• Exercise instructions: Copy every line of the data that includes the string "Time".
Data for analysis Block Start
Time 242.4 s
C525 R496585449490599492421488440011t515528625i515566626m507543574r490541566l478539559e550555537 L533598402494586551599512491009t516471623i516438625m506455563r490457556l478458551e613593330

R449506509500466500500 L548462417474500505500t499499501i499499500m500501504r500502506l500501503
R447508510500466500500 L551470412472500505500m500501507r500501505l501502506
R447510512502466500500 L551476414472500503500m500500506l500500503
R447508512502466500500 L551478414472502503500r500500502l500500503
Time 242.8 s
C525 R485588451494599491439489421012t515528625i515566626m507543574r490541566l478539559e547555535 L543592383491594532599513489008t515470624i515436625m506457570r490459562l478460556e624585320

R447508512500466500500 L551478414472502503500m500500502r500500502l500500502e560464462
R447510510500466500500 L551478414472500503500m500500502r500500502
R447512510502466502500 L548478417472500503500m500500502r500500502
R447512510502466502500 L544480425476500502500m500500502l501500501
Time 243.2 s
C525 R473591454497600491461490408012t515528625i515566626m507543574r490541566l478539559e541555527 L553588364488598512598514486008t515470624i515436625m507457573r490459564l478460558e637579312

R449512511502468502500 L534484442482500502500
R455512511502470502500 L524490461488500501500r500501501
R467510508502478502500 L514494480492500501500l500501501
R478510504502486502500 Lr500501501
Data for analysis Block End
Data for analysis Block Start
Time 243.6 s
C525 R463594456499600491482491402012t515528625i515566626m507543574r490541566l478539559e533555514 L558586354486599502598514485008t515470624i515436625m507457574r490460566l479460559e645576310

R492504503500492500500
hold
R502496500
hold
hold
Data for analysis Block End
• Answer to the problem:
Time 242.4 s
Time 242.8 s
Time 243.2 s
Time 243.6 s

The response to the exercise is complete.